In logistic trend, users need to specify the args global_floor and global_cap. These args are with default 0 and 1.

logistic global trend

[7]:
%%time

dlt = DLT(
    response_col=response_col,
    date_col=date_col,
    estimator='stan-map',
    seasonality=52,
    seed=8888,
    global_trend_option='logistic',
    global_cap=9999,
    global_floor=11.75,
    damped_factor=0.1,
    # for prediction uncertainty
    n_bootstrap_draws=1000,
)

dlt.fit(df)
predicted_df = dlt.predict(test_df)
ax = plot_predicted_data(df, predicted_df, date_col, response_col,
                         title='DLT Logistic Global Trend', is_visible=False);
ax.axhline(y=11.75, linestyle='--', color='orange')
ax.figure
INFO:orbit:Optimizing (PyStan) with algorithm: LBFGS.
CPU times: user 715 ms, sys: 59.8 ms, total: 775 ms
Wall time: 737 ms
[7]:
../_images/tutorials_dlt_17_2.png

Note: Theoretically, the trend is bounded by the global_floor and global_cap. However, because of seasonality and regression, the predictions can still be slightly lower than the floor or higher than the cap.

flat trend

[8]:
%%time

dlt = DLT(
    response_col=response_col,
    date_col=date_col,
    estimator='stan-map',
    seasonality=52,
    seed=8888,
    global_trend_option='flat',
    # for prediction uncertainty
    n_bootstrap_draws=1000,
)

dlt.fit(df)
predicted_df = dlt.predict(test_df)
_ = plot_predicted_data(df, predicted_df, date_col, response_col,  title='DLT Flat Global Trend')
INFO:orbit:Optimizing (PyStan) with algorithm: LBFGS.
../_images/tutorials_dlt_20_1.png
CPU times: user 1.01 s, sys: 101 ms, total: 1.11 s
Wall time: 883 ms

Regression

You can also add regressors into the model by specifying regressor_col. This serves the purpose of nowcasting or forecasting when exogenous regressors are known such as events and holidays. Without losing generality, the interface is set to be

\[\beta_j ~\sim \mathcal{N}(\mu_j, \sigma_j^2)\]

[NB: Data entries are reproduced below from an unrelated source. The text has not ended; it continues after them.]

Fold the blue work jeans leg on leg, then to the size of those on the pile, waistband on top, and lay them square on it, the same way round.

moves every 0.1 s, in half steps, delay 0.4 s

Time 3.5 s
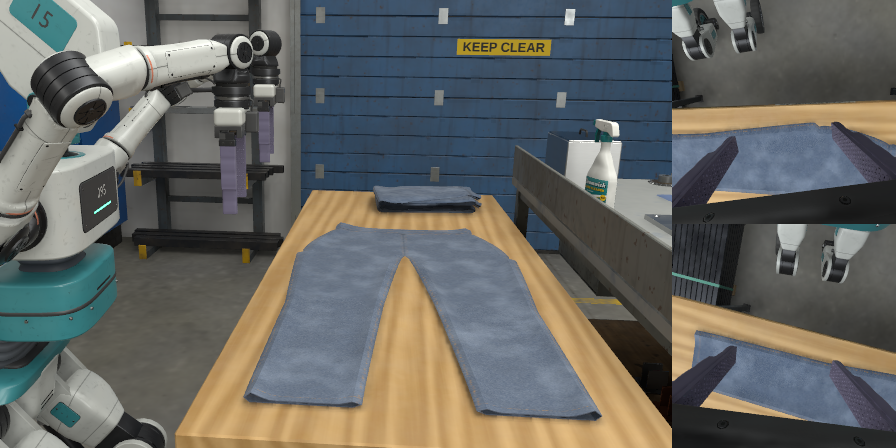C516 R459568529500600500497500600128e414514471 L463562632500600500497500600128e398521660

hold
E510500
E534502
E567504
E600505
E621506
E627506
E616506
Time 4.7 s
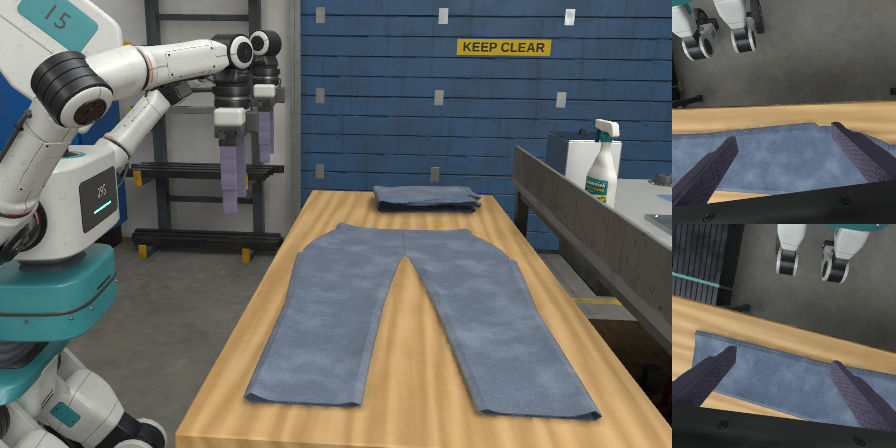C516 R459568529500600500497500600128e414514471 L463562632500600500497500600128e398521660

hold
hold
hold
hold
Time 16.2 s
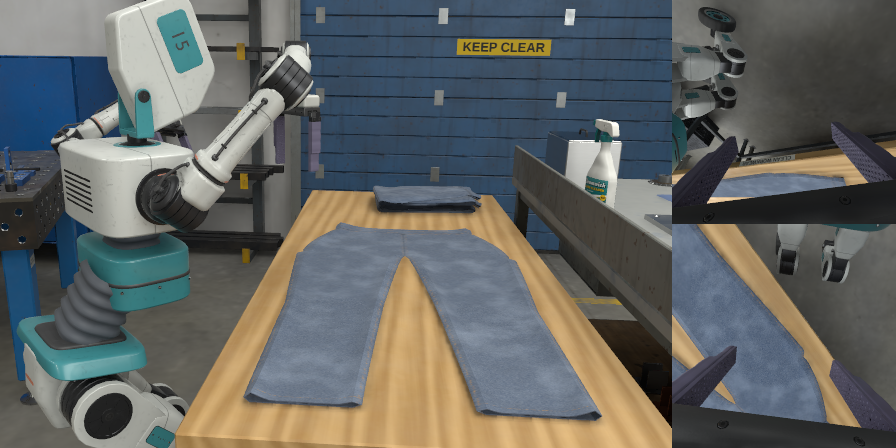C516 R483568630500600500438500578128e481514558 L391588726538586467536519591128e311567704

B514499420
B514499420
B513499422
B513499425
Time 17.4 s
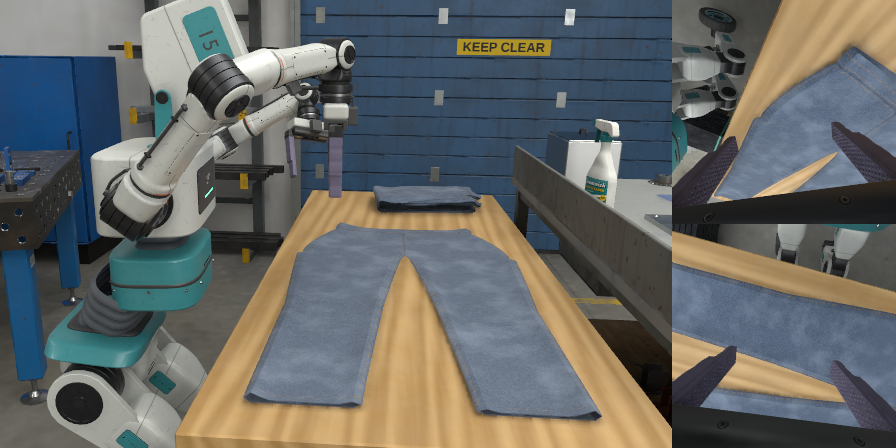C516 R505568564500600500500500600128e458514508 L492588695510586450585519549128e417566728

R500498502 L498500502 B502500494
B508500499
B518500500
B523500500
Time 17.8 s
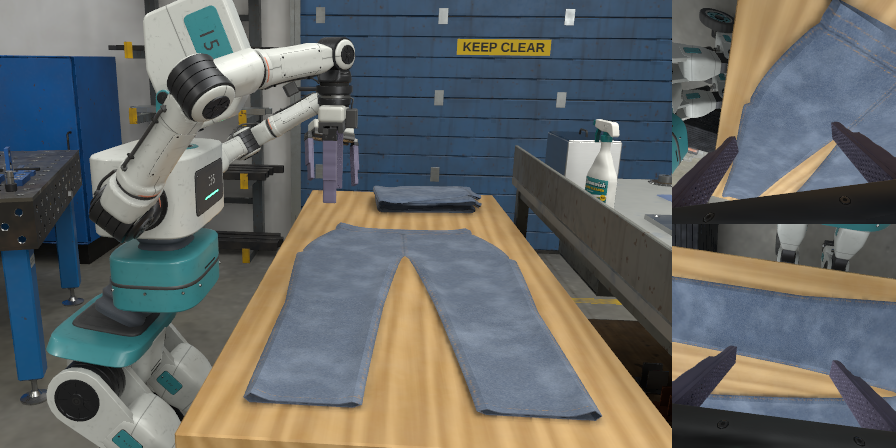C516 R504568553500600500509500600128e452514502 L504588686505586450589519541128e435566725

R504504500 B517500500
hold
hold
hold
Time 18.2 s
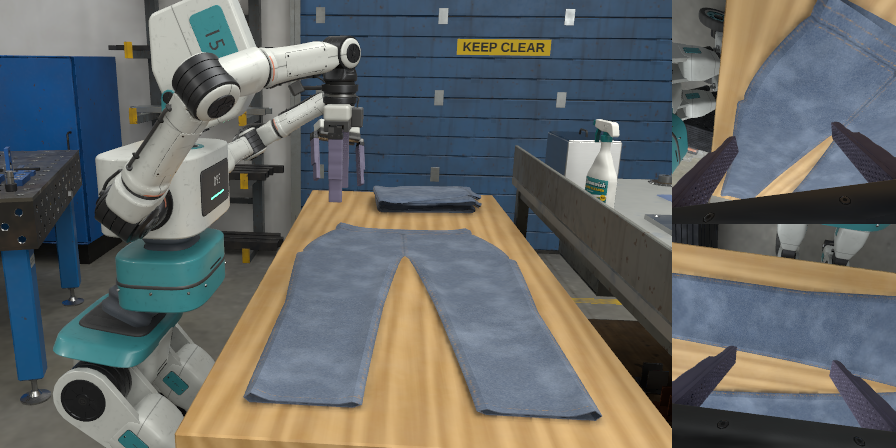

where \(\mu_j = 0\) and \(\sigma_j = 1\) by default as a non-informative prior. These two parameters are set by the arguments regressor_beta_prior and regressor_sigma_prior as a list. For example,

[9]:
dlt = DLT(
    response_col=response_col,
    date_col=date_col,
    estimator='stan-mcmc',
    seed=8888,
    seasonality=52,
    regressor_col=['trend.unemploy', 'trend.filling'],
    regressor_beta_prior=[0.1, 0.3],
    regressor_sigma_prior=[0.5, 2.0],
)

dlt.fit(df)
predicted_df = dlt.predict(df, decompose=True)
plot_predicted_components(predicted_df, date_col);
INFO:orbit:Sampling (PyStan) with chains: 4, cores: 8, temperature: 1.000, warmups (per chain): 225 and samples(per chain): 25.
WARNING:pystan:Maximum (flat) parameter count (1000) exceeded: skipping diagnostic tests for n_eff and Rhat.
To run all diagnostics call pystan.check_hmc_diagnostics(fit)
../_images/tutorials_dlt_23_1.png

One can also use .get_regression_coefs to extract the regression coefficients along with the confidence interval when posterior samples are available. The default lower and upper limits are set to be .05 and .95.

[10]:
dlt.get_regression_coefs()
[10]:
regressor regressor_sign coefficient coefficient_lower coefficient_upper Pr(coef >= 0) Pr(coef < 0)
0 trend.unemploy Regular 0.048654 0.024427 0.080138 1.00 0.00
1 trend.filling Regular 0.069065 -0.002541 0.159119 0.92 0.08

There are much more configurations on regression such as the regressors sign and penalty type. They will be discussed in subsequent sections.

High Dimensional and Fourier Series Regression

In case of high dimensional regression, users can consider fixing the smoothness with a relatively small levels smoothing values e.g. setting level_sm_input=0.01. This is particularly useful in modeling higher frequency time-series such as daily and hourly data using regression on Fourier series. Check out the examples/ folder for more details.